Hubert le dio un puñetazo en la cara a Dunstan, que se tambaleó hacia atrás. Sus pies se resbalaron en el tapete raído y cayó de espaldas. El golpe hizo que las gafas se le cayeran de la nariz y le quedaran colgando de una oreja. Confundido y a ciegas, pero sin titubear, Dunstan se apoyó en las manos para sentarse.
—Te lo merecías —le dijo Hubert, quien en ese momento se percató del dolor en el puño. Y se lo dijo más como pretexto que como justificación. De pronto su enojo también se escabulló. Se asomó hacia el vestíbulo, como si fuera a encontrarlo en la bandeja plateada que la señora Stork había olvidado pulir una vez más o en la helada jovialidad de los cazadores galopantes que colgaban de la pared. Dunstan se levantó despacio y, con torpeza, se puso de nuevo las gafas—. Te lo merecías —murmuró Hubert de nuevo.
Dunstan dio un paso al frente.
—¡Me tiraste los lentes! —exclamó fulminando a su hermano con la mirada. Hubert no se atrevió a verlo a los ojos; miró hacia arriba, hacia abajo y hacia los tablones del suelo, que aún conservaban las marcas brillantes que había dejado la bota del Sargento de Vuelo Millard—. Me tiraste los lentes —repitió Dunstan e hizo una pausa—, y nunca se me va a olvidar. —Se dio media vuelta y subió corriendo las escaleras.
Iba a la mitad cuando Hubert le gritó:
—¿Y qué hay de lo que tú le hiciste a Gerty? —¿Por qué sonaba tan poco convincente si tenía la razón? Dunstan ni siquiera volteó a verlo.
Hubert se quedó largo rato en la misma posición. Dunstan le había pegado a Gerty y él le había pegado a Dunstan. Era lo justo…, sí, era lo justo. Sin embargo, últimamente Dunstan encontraba la forma de hacer que lo justo y lo injusto parecieran algo irrelevante o hasta tonto.
—No debiste pegarle, Hu.
Hubert apenas volteó a ver a su hermana.
—Se lo merecía.
—Tal vez. Pero tenemos que ser un equipo, Hu. No debemos pelear entre nosotros.
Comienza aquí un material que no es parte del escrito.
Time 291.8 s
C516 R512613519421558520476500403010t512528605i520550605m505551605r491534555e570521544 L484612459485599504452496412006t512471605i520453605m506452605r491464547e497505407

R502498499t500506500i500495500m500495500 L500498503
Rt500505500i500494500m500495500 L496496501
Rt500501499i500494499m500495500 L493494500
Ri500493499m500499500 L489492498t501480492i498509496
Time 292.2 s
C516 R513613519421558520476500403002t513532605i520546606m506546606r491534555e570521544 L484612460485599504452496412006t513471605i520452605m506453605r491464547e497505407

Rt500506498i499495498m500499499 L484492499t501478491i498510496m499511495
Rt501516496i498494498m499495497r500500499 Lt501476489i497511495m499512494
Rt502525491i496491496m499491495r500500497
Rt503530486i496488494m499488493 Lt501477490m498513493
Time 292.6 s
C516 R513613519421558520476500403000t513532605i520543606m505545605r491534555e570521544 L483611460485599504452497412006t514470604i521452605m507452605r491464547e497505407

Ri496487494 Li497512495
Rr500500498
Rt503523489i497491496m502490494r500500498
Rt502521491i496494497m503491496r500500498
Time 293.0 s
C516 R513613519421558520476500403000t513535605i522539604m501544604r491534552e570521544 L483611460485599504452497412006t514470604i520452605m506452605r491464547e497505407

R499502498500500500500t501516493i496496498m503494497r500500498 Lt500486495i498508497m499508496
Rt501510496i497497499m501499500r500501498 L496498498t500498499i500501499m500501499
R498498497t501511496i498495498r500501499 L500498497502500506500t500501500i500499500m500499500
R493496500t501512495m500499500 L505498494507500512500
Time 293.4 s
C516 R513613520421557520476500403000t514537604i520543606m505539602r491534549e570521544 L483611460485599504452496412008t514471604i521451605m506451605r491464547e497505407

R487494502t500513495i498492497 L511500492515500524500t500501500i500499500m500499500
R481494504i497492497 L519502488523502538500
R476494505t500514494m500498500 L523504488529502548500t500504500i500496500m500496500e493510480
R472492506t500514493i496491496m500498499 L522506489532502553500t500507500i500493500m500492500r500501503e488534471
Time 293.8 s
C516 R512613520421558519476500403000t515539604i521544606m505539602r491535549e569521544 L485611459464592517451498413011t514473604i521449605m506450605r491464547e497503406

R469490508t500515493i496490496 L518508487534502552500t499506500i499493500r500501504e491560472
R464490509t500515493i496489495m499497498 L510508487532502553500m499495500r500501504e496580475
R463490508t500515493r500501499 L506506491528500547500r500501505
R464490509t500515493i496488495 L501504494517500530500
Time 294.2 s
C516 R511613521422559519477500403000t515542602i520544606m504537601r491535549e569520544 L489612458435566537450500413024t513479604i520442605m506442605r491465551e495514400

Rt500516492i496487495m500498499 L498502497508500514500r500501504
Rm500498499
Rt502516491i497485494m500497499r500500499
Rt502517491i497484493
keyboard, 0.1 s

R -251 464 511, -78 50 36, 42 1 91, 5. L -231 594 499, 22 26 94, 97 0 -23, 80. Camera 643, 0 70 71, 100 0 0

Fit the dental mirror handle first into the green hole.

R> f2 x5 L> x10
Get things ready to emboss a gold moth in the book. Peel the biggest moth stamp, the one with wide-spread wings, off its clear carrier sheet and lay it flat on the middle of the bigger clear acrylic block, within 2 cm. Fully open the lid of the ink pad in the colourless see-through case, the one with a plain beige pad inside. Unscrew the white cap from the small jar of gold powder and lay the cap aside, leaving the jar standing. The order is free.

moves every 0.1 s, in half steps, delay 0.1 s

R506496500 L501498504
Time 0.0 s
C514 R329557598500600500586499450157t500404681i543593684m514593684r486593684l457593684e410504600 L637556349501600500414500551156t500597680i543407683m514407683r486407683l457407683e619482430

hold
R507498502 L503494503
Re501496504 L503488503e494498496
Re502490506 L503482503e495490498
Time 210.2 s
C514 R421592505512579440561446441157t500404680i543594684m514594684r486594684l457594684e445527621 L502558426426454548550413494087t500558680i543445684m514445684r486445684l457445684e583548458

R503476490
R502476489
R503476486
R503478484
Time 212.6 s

—Pero lastimó a Gerty. Y nos cerró la puerta del jardín adrede, ¿no? —En ese momento se enfureció con su hermana.
Elsa suspiró. Se dirigió a la mesa del vestíbulo y tomó un sobre. Lo miró por encima y se lo guardó en el bolsillo del vestido.
—¿Una carta? —preguntó Hubert. Elsa asintió—. ¿No vas a abrirla?
—Ahora no. Hay que lidiar con la señora Stork. Ve a ver dónde está. Yo llevaré los cestos a la cocina. —Se estiró para tomar la campana de latón que estaba junto a la bandeja del correo. No hizo sonido alguno; desde que tenían uso de razón, aquella campana no tenía badajo.
—Elsie, ¿crees que sea cierto que Diana les dijo a los peques que no pueden usar el columpio?
Elsa agitó la campanilla.
—Claro. Sabes que Dunstan es incapaz de mentir. —La posó con delicadeza sobre la mesa y le sacudió ligeramente el polvo con la mano—. Más vale que vayas a ver dónde está la señora Stork.
Hubert se agachó para estirar el tapete.
—De acuerdo —contestó.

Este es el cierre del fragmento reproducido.